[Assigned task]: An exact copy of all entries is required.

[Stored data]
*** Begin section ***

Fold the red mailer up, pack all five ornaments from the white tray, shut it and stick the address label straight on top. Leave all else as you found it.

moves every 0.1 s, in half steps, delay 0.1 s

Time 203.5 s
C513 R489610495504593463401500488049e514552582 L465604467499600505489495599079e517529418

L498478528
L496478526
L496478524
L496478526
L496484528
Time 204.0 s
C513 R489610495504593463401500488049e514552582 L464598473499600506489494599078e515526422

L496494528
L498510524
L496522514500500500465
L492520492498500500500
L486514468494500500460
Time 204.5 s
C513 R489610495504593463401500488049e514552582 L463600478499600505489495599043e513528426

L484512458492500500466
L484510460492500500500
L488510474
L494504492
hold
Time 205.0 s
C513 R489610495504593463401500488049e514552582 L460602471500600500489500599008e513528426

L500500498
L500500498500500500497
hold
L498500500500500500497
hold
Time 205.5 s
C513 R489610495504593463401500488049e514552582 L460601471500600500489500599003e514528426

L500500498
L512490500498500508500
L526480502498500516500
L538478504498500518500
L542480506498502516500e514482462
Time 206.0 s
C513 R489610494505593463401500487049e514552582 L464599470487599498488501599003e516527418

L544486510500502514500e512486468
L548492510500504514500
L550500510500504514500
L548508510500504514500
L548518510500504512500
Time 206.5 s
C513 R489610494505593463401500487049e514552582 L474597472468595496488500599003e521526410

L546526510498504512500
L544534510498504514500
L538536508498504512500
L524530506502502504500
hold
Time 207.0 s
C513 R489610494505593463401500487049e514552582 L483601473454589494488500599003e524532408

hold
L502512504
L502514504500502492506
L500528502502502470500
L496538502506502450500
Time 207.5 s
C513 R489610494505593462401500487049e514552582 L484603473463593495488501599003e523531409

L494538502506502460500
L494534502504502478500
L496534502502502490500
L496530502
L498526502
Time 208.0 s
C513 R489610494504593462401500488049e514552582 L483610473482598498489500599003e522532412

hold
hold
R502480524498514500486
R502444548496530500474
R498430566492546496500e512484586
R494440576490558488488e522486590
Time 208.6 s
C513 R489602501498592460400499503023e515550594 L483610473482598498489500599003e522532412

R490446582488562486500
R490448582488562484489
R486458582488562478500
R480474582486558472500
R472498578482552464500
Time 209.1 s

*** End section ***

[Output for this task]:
Fold the red mailer up, pack all five ornaments from the white tray, shut it and stick the address label straight on top. Leave all else as you found it.

moves every 0.1 s, in half steps, delay 0.1 s

Time 203.5 s
C513 R489610495504593463401500488049e514552582 L465604467499600505489495599079e517529418

L498478528
L496478526
L496478524
L496478526
L496484528
Time 204.0 s
C513 R489610495504593463401500488049e514552582 L464598473499600506489494599078e515526422

L496494528
L498510524
L496522514500500500465
L492520492498500500500
L486514468494500500460
Time 204.5 s
C513 R489610495504593463401500488049e514552582 L463600478499600505489495599043e513528426

L484512458492500500466
L484510460492500500500
L488510474
L494504492
hold
Time 205.0 s
C513 R489610495504593463401500488049e514552582 L460602471500600500489500599008e513528426

L500500498
L500500498500500500497
hold
L498500500500500500497
hold
Time 205.5 s
C513 R489610495504593463401500488049e514552582 L460601471500600500489500599003e514528426

L500500498
L512490500498500508500
L526480502498500516500
L538478504498500518500
L542480506498502516500e514482462
Time 206.0 s
C513 R489610494505593463401500487049e514552582 L464599470487599498488501599003e516527418

L544486510500502514500e512486468
L548492510500504514500
L550500510500504514500
L548508510500504514500
L548518510500504512500
Time 206.5 s
C513 R489610494505593463401500487049e514552582 L474597472468595496488500599003e521526410

L546526510498504512500
L544534510498504514500
L538536508498504512500
L524530506502502504500
hold
Time 207.0 s
C513 R489610494505593463401500487049e514552582 L483601473454589494488500599003e524532408

hold
L502512504
L502514504500502492506
L500528502502502470500
L496538502506502450500
Time 207.5 s
C513 R489610494505593462401500487049e514552582 L484603473463593495488501599003e523531409

L494538502506502460500
L494534502504502478500
L496534502502502490500
L496530502
L498526502
Time 208.0 s
C513 R489610494504593462401500488049e514552582 L483610473482598498489500599003e522532412

hold
hold
R502480524498514500486
R502444548496530500474
R498430566492546496500e512484586
R494440576490558488488e522486590
Time 208.6 s
C513 R489602501498592460400499503023e515550594 L483610473482598498489500599003e522532412

R490446582488562486500
R490448582488562484489
R486458582488562478500
R480474582486558472500
R472498578482552464500
Time 209.1 s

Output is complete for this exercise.